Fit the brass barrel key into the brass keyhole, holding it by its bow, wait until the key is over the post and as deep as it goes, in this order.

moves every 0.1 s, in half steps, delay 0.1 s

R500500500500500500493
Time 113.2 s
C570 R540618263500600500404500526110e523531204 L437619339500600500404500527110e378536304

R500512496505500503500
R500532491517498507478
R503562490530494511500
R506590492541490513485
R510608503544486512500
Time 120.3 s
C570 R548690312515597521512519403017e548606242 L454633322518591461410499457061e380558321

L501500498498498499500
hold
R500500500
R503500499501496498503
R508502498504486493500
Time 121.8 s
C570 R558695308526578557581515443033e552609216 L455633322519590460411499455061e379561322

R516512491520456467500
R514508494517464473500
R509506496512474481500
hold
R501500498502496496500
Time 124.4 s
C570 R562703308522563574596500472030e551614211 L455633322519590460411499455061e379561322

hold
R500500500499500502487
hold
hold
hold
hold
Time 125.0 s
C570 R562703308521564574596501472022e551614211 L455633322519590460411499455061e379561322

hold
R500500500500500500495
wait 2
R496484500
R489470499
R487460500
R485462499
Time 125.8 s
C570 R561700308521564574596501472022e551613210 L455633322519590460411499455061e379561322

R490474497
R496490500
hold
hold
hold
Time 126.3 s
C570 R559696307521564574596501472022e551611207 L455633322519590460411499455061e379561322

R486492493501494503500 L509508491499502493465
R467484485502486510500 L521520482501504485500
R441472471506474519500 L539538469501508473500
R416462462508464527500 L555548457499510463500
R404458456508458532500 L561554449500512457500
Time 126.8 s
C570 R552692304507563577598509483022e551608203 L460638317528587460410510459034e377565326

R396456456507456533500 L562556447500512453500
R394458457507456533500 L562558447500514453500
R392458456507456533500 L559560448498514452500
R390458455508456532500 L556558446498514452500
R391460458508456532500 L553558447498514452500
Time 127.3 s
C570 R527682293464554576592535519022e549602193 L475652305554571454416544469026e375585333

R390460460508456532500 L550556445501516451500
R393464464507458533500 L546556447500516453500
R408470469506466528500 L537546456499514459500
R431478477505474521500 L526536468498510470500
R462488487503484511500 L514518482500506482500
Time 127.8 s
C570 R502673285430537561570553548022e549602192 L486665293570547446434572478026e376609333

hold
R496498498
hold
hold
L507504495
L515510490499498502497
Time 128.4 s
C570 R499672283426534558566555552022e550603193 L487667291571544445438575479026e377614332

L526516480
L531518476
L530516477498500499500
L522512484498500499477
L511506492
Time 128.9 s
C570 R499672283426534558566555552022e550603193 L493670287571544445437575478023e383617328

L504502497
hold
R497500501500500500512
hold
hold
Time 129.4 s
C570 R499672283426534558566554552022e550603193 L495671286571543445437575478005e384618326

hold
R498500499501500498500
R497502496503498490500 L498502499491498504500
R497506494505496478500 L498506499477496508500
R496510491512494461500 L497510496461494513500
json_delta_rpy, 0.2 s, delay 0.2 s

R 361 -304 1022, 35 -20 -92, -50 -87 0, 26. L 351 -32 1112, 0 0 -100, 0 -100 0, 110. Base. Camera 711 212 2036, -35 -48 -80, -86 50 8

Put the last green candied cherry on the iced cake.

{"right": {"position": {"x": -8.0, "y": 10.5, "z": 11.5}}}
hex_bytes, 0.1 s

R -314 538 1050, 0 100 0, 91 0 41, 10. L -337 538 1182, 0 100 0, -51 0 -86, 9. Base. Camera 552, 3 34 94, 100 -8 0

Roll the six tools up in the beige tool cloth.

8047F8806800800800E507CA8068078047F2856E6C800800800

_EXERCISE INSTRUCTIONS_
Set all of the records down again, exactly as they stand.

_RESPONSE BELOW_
Fit the brass barrel key into the brass keyhole, holding it by its bow, wait until the key is over the post and as deep as it goes, in this order.

moves every 0.1 s, in half steps, delay 0.1 s

R500500500500500500493
Time 113.2 s
C570 R540618263500600500404500526110e523531204 L437619339500600500404500527110e378536304

R500512496505500503500
R500532491517498507478
R503562490530494511500
R506590492541490513485
R510608503544486512500
Time 120.3 s
C570 R548690312515597521512519403017e548606242 L454633322518591461410499457061e380558321

L501500498498498499500
hold
R500500500
R503500499501496498503
R508502498504486493500
Time 121.8 s
C570 R558695308526578557581515443033e552609216 L455633322519590460411499455061e379561322

R516512491520456467500
R514508494517464473500
R509506496512474481500
hold
R501500498502496496500
Time 124.4 s
C570 R562703308522563574596500472030e551614211 L455633322519590460411499455061e379561322

hold
R500500500499500502487
hold
hold
hold
hold
Time 125.0 s
C570 R562703308521564574596501472022e551614211 L455633322519590460411499455061e379561322

hold
R500500500500500500495
wait 2
R496484500
R489470499
R487460500
R485462499
Time 125.8 s
C570 R561700308521564574596501472022e551613210 L455633322519590460411499455061e379561322

R490474497
R496490500
hold
hold
hold
Time 126.3 s
C570 R559696307521564574596501472022e551611207 L455633322519590460411499455061e379561322

R486492493501494503500 L509508491499502493465
R467484485502486510500 L521520482501504485500
R441472471506474519500 L539538469501508473500
R416462462508464527500 L555548457499510463500
R404458456508458532500 L561554449500512457500
Time 126.8 s
C570 R552692304507563577598509483022e551608203 L460638317528587460410510459034e377565326

R396456456507456533500 L562556447500512453500
R394458457507456533500 L562558447500514453500
R392458456507456533500 L559560448498514452500
R390458455508456532500 L556558446498514452500
R391460458508456532500 L553558447498514452500
Time 127.3 s
C570 R527682293464554576592535519022e549602193 L475652305554571454416544469026e375585333

R390460460508456532500 L550556445501516451500
R393464464507458533500 L546556447500516453500
R408470469506466528500 L537546456499514459500
R431478477505474521500 L526536468498510470500
R462488487503484511500 L514518482500506482500
Time 127.8 s
C570 R502673285430537561570553548022e549602192 L486665293570547446434572478026e376609333

hold
R496498498
hold
hold
L507504495
L515510490499498502497
Time 128.4 s
C570 R499672283426534558566555552022e550603193 L487667291571544445438575479026e377614332

L526516480
L531518476
L530516477498500499500
L522512484498500499477
L511506492
Time 128.9 s
C570 R499672283426534558566555552022e550603193 L493670287571544445437575478023e383617328

L504502497
hold
R497500501500500500512
hold
hold
Time 129.4 s
C570 R499672283426534558566554552022e550603193 L495671286571543445437575478005e384618326

hold
R498500499501500498500
R497502496503498490500 L498502499491498504500
R497506494505496478500 L498506499477496508500
R496510491512494461500 L497510496461494513500
json_delta_rpy, 0.2 s, delay 0.2 s

R 361 -304 1022, 35 -20 -92, -50 -87 0, 26. L 351 -32 1112, 0 0 -100, 0 -100 0, 110. Base. Camera 711 212 2036, -35 -48 -80, -86 50 8

Put the last green candied cherry on the iced cake.

{"right": {"position": {"x": -8.0, "y": 10.5, "z": 11.5}}}
hex_bytes, 0.1 s

R -314 538 1050, 0 100 0, 91 0 41, 10. L -337 538 1182, 0 100 0, -51 0 -86, 9. Base. Camera 552, 3 34 94, 100 -8 0

Roll the six tools up in the beige tool cloth.

8047F8806800800800E507CA8068078047F2856E6C800800800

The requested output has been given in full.